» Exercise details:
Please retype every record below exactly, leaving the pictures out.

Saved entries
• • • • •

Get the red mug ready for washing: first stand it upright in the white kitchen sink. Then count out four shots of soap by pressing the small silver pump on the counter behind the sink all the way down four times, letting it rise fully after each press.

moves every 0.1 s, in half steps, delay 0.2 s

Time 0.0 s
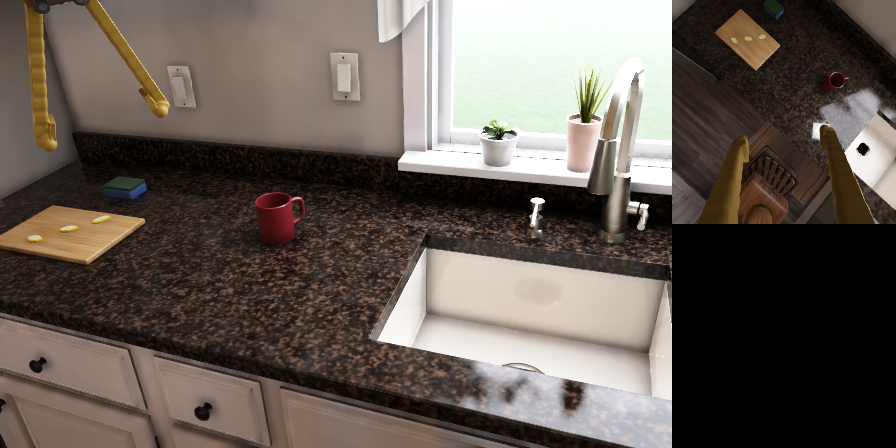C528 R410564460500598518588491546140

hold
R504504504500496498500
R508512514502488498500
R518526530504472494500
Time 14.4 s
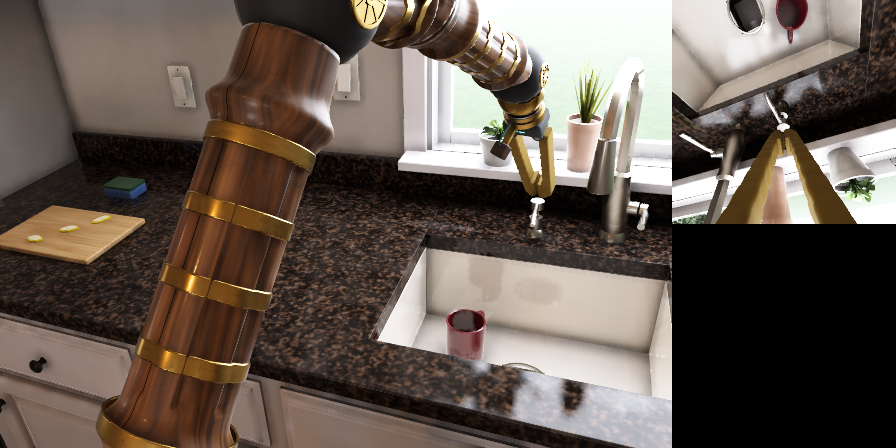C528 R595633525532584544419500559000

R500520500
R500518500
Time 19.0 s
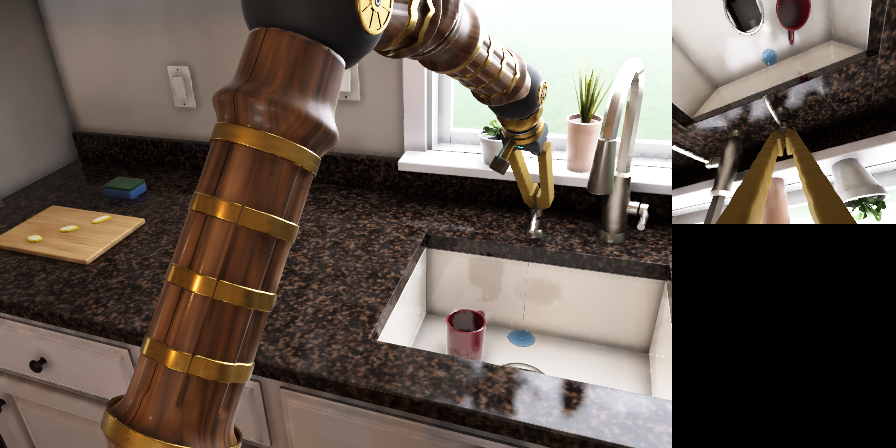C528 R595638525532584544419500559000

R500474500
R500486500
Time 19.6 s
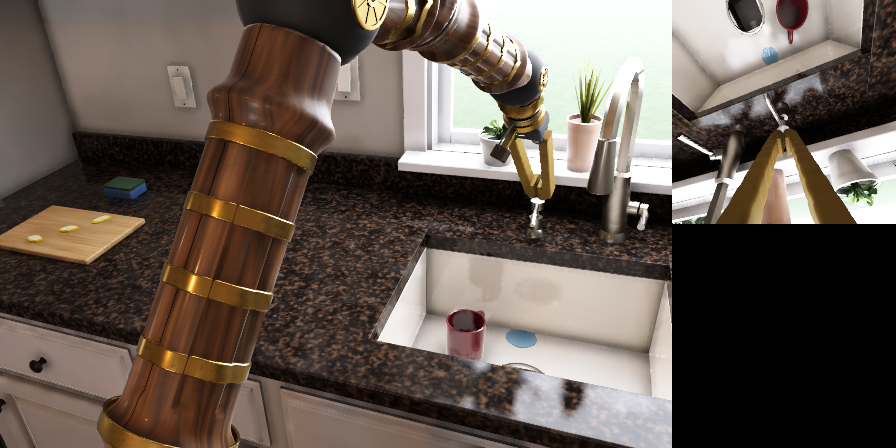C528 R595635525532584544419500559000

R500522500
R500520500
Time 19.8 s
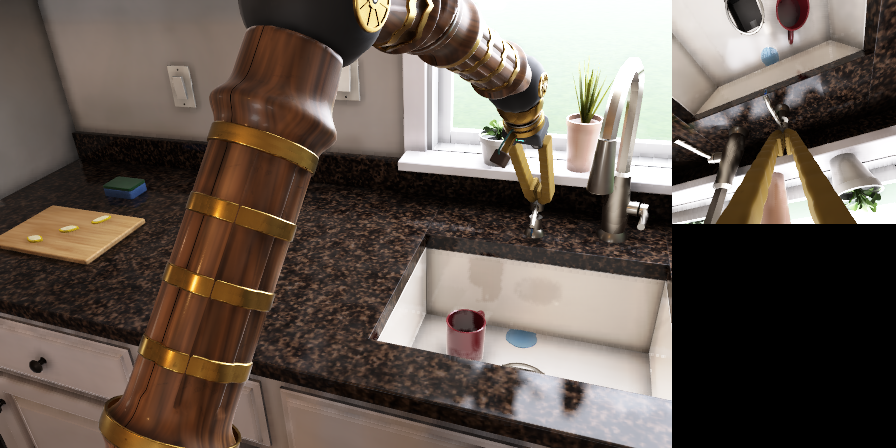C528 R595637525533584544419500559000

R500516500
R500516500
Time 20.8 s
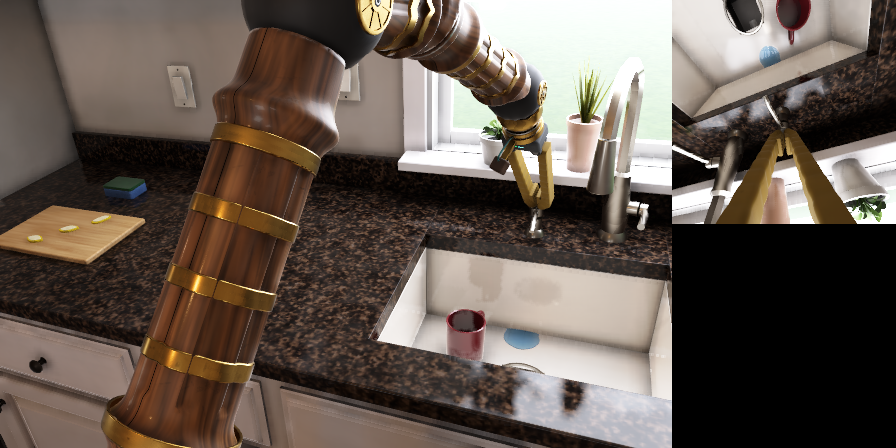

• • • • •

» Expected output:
Get the red mug ready for washing: first stand it upright in the white kitchen sink. Then count out four shots of soap by pressing the small silver pump on the counter behind the sink all the way down four times, letting it rise fully after each press.

moves every 0.1 s, in half steps, delay 0.2 s

Time 0.0 s
C528 R410564460500598518588491546140

hold
R504504504500496498500
R508512514502488498500
R518526530504472494500
Time 14.4 s
C528 R595633525532584544419500559000

R500520500
R500518500
Time 19.0 s
C528 R595638525532584544419500559000

R500474500
R500486500
Time 19.6 s
C528 R595635525532584544419500559000

R500522500
R500520500
Time 19.8 s
C528 R595637525533584544419500559000

R500516500
R500516500
Time 20.8 s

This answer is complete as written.